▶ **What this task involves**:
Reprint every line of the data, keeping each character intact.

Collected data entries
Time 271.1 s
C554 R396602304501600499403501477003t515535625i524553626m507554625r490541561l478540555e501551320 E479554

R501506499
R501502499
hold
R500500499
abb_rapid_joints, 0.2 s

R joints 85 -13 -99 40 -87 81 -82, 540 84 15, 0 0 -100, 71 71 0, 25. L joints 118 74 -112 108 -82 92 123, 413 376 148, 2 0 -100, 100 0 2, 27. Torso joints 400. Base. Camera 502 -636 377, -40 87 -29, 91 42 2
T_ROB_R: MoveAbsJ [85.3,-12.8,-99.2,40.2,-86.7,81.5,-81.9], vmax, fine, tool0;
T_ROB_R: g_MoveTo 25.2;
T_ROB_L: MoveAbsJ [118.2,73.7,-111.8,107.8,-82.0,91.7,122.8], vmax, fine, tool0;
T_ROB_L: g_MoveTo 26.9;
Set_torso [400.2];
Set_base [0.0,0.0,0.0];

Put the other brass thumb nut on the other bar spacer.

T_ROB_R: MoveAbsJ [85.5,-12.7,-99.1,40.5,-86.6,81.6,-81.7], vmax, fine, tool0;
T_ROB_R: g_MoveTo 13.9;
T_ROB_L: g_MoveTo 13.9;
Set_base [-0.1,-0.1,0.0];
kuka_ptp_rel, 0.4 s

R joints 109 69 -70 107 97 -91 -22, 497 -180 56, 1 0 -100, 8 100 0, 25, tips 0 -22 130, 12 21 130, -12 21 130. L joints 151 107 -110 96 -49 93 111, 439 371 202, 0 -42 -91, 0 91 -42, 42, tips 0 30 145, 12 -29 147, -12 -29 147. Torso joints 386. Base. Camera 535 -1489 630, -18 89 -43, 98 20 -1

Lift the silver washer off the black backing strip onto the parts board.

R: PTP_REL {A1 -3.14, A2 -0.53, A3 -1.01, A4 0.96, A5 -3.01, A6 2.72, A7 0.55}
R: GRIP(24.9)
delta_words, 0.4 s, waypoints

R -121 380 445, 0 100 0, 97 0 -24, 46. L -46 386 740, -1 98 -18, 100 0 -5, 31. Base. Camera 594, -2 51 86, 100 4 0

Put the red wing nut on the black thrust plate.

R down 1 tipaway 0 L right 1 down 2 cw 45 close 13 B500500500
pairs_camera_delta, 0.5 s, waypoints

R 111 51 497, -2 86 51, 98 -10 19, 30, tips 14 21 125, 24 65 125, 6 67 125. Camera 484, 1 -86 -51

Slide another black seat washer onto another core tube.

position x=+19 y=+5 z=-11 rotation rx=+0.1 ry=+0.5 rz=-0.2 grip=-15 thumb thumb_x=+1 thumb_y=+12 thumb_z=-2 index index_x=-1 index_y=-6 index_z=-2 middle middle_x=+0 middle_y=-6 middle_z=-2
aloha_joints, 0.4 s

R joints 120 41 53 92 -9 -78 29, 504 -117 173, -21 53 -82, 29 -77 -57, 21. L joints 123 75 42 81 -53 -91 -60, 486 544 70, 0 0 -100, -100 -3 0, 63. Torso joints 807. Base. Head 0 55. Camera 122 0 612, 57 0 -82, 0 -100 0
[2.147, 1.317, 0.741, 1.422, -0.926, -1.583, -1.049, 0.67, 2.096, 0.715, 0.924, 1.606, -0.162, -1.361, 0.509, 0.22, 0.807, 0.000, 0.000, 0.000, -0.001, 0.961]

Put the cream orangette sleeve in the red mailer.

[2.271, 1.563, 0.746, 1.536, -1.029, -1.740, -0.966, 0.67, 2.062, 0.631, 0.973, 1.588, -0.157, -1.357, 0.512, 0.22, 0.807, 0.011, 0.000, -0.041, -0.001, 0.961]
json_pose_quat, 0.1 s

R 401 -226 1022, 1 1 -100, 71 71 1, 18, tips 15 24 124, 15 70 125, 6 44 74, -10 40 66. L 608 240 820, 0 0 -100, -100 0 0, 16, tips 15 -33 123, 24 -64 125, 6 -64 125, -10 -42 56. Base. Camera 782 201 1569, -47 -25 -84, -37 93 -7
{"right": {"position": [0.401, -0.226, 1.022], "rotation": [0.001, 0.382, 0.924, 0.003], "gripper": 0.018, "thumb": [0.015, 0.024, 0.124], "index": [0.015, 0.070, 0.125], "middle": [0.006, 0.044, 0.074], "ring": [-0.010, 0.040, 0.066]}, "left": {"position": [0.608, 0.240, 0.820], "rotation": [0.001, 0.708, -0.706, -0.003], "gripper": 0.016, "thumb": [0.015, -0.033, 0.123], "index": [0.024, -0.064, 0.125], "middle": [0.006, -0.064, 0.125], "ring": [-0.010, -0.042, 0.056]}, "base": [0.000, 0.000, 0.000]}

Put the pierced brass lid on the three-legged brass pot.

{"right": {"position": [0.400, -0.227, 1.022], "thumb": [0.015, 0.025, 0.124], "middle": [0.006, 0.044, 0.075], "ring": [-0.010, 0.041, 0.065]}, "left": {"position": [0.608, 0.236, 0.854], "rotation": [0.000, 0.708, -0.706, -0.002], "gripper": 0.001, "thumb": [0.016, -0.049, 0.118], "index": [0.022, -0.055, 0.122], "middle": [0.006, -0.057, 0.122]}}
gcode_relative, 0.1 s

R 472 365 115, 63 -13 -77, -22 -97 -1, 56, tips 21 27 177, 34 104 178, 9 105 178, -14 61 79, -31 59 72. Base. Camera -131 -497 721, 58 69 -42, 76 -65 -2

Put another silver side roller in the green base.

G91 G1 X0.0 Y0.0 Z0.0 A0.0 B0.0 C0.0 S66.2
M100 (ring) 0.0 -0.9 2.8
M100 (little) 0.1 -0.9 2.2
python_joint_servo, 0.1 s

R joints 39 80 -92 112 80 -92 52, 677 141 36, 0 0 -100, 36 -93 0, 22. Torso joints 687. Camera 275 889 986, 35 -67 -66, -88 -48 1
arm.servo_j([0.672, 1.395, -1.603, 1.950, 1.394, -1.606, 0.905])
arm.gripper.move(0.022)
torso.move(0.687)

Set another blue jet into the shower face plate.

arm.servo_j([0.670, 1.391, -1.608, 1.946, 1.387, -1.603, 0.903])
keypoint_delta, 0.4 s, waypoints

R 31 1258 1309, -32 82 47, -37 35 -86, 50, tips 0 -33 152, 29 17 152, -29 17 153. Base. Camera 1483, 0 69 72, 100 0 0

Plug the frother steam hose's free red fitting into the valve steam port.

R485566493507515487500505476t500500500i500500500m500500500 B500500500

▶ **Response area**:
Time 271.1 s
C554 R396602304501600499403501477003t515535625i524553626m507554625r490541561l478540555e501551320 E479554

R501506499
R501502499
hold
R500500499
abb_rapid_joints, 0.2 s

R joints 85 -13 -99 40 -87 81 -82, 540 84 15, 0 0 -100, 71 71 0, 25. L joints 118 74 -112 108 -82 92 123, 413 376 148, 2 0 -100, 100 0 2, 27. Torso joints 400. Base. Camera 502 -636 377, -40 87 -29, 91 42 2
T_ROB_R: MoveAbsJ [85.3,-12.8,-99.2,40.2,-86.7,81.5,-81.9], vmax, fine, tool0;
T_ROB_R: g_MoveTo 25.2;
T_ROB_L: MoveAbsJ [118.2,73.7,-111.8,107.8,-82.0,91.7,122.8], vmax, fine, tool0;
T_ROB_L: g_MoveTo 26.9;
Set_torso [400.2];
Set_base [0.0,0.0,0.0];

Put the other brass thumb nut on the other bar spacer.

T_ROB_R: MoveAbsJ [85.5,-12.7,-99.1,40.5,-86.6,81.6,-81.7], vmax, fine, tool0;
T_ROB_R: g_MoveTo 13.9;
T_ROB_L: g_MoveTo 13.9;
Set_base [-0.1,-0.1,0.0];
kuka_ptp_rel, 0.4 s

R joints 109 69 -70 107 97 -91 -22, 497 -180 56, 1 0 -100, 8 100 0, 25, tips 0 -22 130, 12 21 130, -12 21 130. L joints 151 107 -110 96 -49 93 111, 439 371 202, 0 -42 -91, 0 91 -42, 42, tips 0 30 145, 12 -29 147, -12 -29 147. Torso joints 386. Base. Camera 535 -1489 630, -18 89 -43, 98 20 -1

Lift the silver washer off the black backing strip onto the parts board.

R: PTP_REL {A1 -3.14, A2 -0.53, A3 -1.01, A4 0.96, A5 -3.01, A6 2.72, A7 0.55}
R: GRIP(24.9)
delta_words, 0.4 s, waypoints

R -121 380 445, 0 100 0, 97 0 -24, 46. L -46 386 740, -1 98 -18, 100 0 -5, 31. Base. Camera 594, -2 51 86, 100 4 0

Put the red wing nut on the black thrust plate.

R down 1 tipaway 0 L right 1 down 2 cw 45 close 13 B500500500
pairs_camera_delta, 0.5 s, waypoints

R 111 51 497, -2 86 51, 98 -10 19, 30, tips 14 21 125, 24 65 125, 6 67 125. Camera 484, 1 -86 -51

Slide another black seat washer onto another core tube.

position x=+19 y=+5 z=-11 rotation rx=+0.1 ry=+0.5 rz=-0.2 grip=-15 thumb thumb_x=+1 thumb_y=+12 thumb_z=-2 index index_x=-1 index_y=-6 index_z=-2 middle middle_x=+0 middle_y=-6 middle_z=-2
aloha_joints, 0.4 s

R joints 120 41 53 92 -9 -78 29, 504 -117 173, -21 53 -82, 29 -77 -57, 21. L joints 123 75 42 81 -53 -91 -60, 486 544 70, 0 0 -100, -100 -3 0, 63. Torso joints 807. Base. Head 0 55. Camera 122 0 612, 57 0 -82, 0 -100 0
[2.147, 1.317, 0.741, 1.422, -0.926, -1.583, -1.049, 0.67, 2.096, 0.715, 0.924, 1.606, -0.162, -1.361, 0.509, 0.22, 0.807, 0.000, 0.000, 0.000, -0.001, 0.961]

Put the cream orangette sleeve in the red mailer.

[2.271, 1.563, 0.746, 1.536, -1.029, -1.740, -0.966, 0.67, 2.062, 0.631, 0.973, 1.588, -0.157, -1.357, 0.512, 0.22, 0.807, 0.011, 0.000, -0.041, -0.001, 0.961]
json_pose_quat, 0.1 s

R 401 -226 1022, 1 1 -100, 71 71 1, 18, tips 15 24 124, 15 70 125, 6 44 74, -10 40 66. L 608 240 820, 0 0 -100, -100 0 0, 16, tips 15 -33 123, 24 -64 125, 6 -64 125, -10 -42 56. Base. Camera 782 201 1569, -47 -25 -84, -37 93 -7
{"right": {"position": [0.401, -0.226, 1.022], "rotation": [0.001, 0.382, 0.924, 0.003], "gripper": 0.018, "thumb": [0.015, 0.024, 0.124], "index": [0.015, 0.070, 0.125], "middle": [0.006, 0.044, 0.074], "ring": [-0.010, 0.040, 0.066]}, "left": {"position": [0.608, 0.240, 0.820], "rotation": [0.001, 0.708, -0.706, -0.003], "gripper": 0.016, "thumb": [0.015, -0.033, 0.123], "index": [0.024, -0.064, 0.125], "middle": [0.006, -0.064, 0.125], "ring": [-0.010, -0.042, 0.056]}, "base": [0.000, 0.000, 0.000]}

Put the pierced brass lid on the three-legged brass pot.

{"right": {"position": [0.400, -0.227, 1.022], "thumb": [0.015, 0.025, 0.124], "middle": [0.006, 0.044, 0.075], "ring": [-0.010, 0.041, 0.065]}, "left": {"position": [0.608, 0.236, 0.854], "rotation": [0.000, 0.708, -0.706, -0.002], "gripper": 0.001, "thumb": [0.016, -0.049, 0.118], "index": [0.022, -0.055, 0.122], "middle": [0.006, -0.057, 0.122]}}
gcode_relative, 0.1 s

R 472 365 115, 63 -13 -77, -22 -97 -1, 56, tips 21 27 177, 34 104 178, 9 105 178, -14 61 79, -31 59 72. Base. Camera -131 -497 721, 58 69 -42, 76 -65 -2

Put another silver side roller in the green base.

G91 G1 X0.0 Y0.0 Z0.0 A0.0 B0.0 C0.0 S66.2
M100 (ring) 0.0 -0.9 2.8
M100 (little) 0.1 -0.9 2.2
python_joint_servo, 0.1 s

R joints 39 80 -92 112 80 -92 52, 677 141 36, 0 0 -100, 36 -93 0, 22. Torso joints 687. Camera 275 889 986, 35 -67 -66, -88 -48 1
arm.servo_j([0.672, 1.395, -1.603, 1.950, 1.394, -1.606, 0.905])
arm.gripper.move(0.022)
torso.move(0.687)

Set another blue jet into the shower face plate.

arm.servo_j([0.670, 1.391, -1.608, 1.946, 1.387, -1.603, 0.903])
keypoint_delta, 0.4 s, waypoints

R 31 1258 1309, -32 82 47, -37 35 -86, 50, tips 0 -33 152, 29 17 152, -29 17 153. Base. Camera 1483, 0 69 72, 100 0 0

Plug the frother steam hose's free red fitting into the valve steam port.

R485566493507515487500505476t500500500i500500500m500500500 B500500500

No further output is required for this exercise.